Approaching Realtime: Ingestion to Consumption with BigQuery and Looker
Mar 27,2023
Introduction:
Intuitive was selected to Design, Migrate and Orchestrate Customer's existing SQL server reporting environment to Google Cloud Platform (GCP) with integrations between BigQuery and Looker for advanced analytics and visualization.
Challenges
Customer requires a solution that can handle larger data sets with increased performance and scalability over their existing integration with Looker. Supporting future demands with more complex dashboards, while ensuring selected services are FedRAMP High compliant.
The company faced several challenges during the technology integration process, including:
- Integration with Existing Systems
- Massive Data Sets and Streaming Data
- Complex Transformations on in-flight data
- Security and Compliance
Technology Solutions
Designed and built a highly available and scalable environment on the Google Cloud Platform leveraging Google Cloud Storage, BigQuery, Pub/Sub, Dataflow and Cloud Monitoring to ingest, store, translate data from SQL sources. Utilizing a BigQuery & Looker integration to generate complex dashboards.
Intuitive successfully integrated the following innovative technologies:
- Automated Cloud Infrastructure as Code
- Hybrid Ingestion Framework (Batch and Streaming Data Paths)
- BigQuery Ingestion, Curation, Governance, Catalog and Self-Service Layers
- Source to Destination Data Orchestration pipelines
Implementation Strategy
Our Customer needed to transform its current infrastructure application environments to the Google Cloud Platform (GCP). The ingestion to consumption platform will provide a highly available and scalable environment for the applications ML/AI and Advanced Analytics with data delivered at the moment of need and allow for elastic expansion for demand consumption.

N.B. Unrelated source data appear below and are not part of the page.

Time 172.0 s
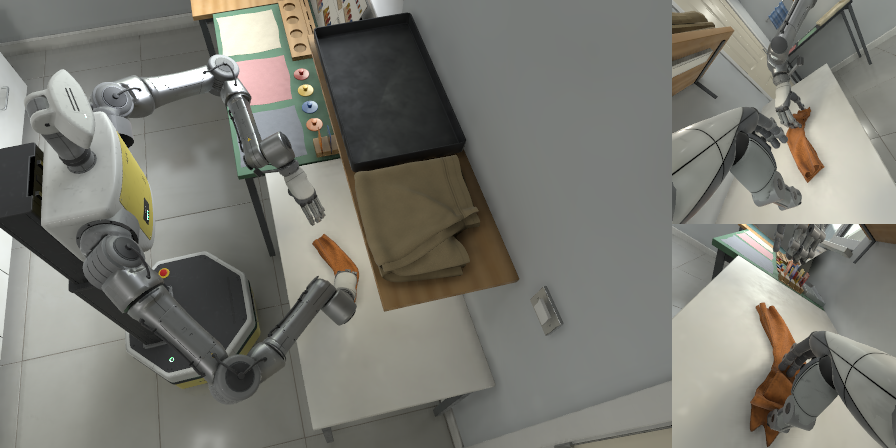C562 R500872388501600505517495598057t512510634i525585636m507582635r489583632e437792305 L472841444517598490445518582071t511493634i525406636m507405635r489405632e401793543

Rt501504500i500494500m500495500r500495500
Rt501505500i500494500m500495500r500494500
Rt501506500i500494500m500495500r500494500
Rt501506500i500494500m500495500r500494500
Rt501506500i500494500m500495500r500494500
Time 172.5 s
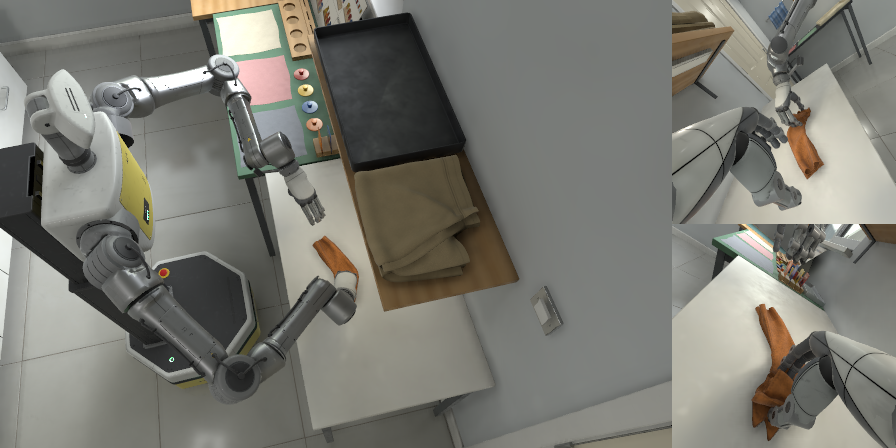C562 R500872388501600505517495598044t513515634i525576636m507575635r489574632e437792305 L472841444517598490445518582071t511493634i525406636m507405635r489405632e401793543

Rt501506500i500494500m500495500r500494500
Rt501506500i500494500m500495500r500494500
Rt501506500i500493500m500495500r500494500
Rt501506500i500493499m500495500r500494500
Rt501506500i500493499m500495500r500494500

Intuitive employed a step-by-step approach to overcome the challenges faced during the integration process:
- Ideation and Business requirements mapping
- Custom Data Mesh Design Architecture supporting batch and real-time data in-flight
- Security and Compliance Assessment
- ROI Measurement and Monitoring
- Benchmarking and Analysis
Results and Impact
Completed a reload of data into BigQuery for 94 tables, this completed and on average was 2 mins per table. The Generated Column in Tables feature present in Microsoft SQL Server is not available in BigQuery; however, we able migrate the generated column logic from Microsoft SQL Server into new BigQuery views to solve this issue. Additionally, Looker dashboard load times saw an 80-90% reduction over Microsoft SQL Server. Using BigQuery we saw a reduction in loading times for complex Looker dashboards by 80-90% This section outlines the measurable results and the overall impact of the integrated technologies on the Enterprise's operations, including:
Lessons Learned
BigQuery and Looker are powerful tools for data storage, processing, and analysis. Here are five lessons that can be learned from implementing BigQuery and Looker:
- Data preparation is key: To make the most of BigQuery and Looker, it's essential to prepare your data beforehand. This involves cleaning, transforming, and structuring the data to ensure that it's accurate, consistent, and easy to analyze.
- Invest in training and education: Both BigQuery and Looker are sophisticated tools that require some level of technical knowledge and expertise to use effectively. Investing in training and education for your team can help them to get the most out of these tools, and to use them efficiently and effectively.
- Collaboration is crucial: BigQuery and Looker are collaborative tools that allow multiple users to access and analyze data simultaneously. Encouraging collaboration among your team can help to generate new insights and ideas, and to identify potential issues or errors.
- Continuous improvement is necessary: As with any tool, BigQuery and Looker require ongoing maintenance and improvement to ensure that they remain effective and efficient over time. This includes monitoring performance, identifying areas for improvement, and implementing changes and updates as needed.
- Clear communication and documentation are essential: To ensure that everyone is on the same page when using BigQuery and Looker, it's essential to establish clear communication channels and documentation. This includes documenting data definitions, data models, and business rules, as well as communicating changes and updates to the team in a clear and timely manner.
Conclusion
In conclusion, the customer success story of implementing a real-time ingestion to consumption architecture with the power of BigQuery and Looker shows the proven value of cloud native and tightly coupled technologies. By adopting a domain-driven approach and empowering individual teams to take ownership of their data, organizations can improve the quality and accessibility of their data, as well as generate new insights and innovations. However, successful implementation of ML and Advanced Analytics requires clear communication, collaboration, and ongoing learning and improvement. By following these principles, organizations can achieve greater agility, efficiency, and value from their data, as demonstrated by the success story of our customer.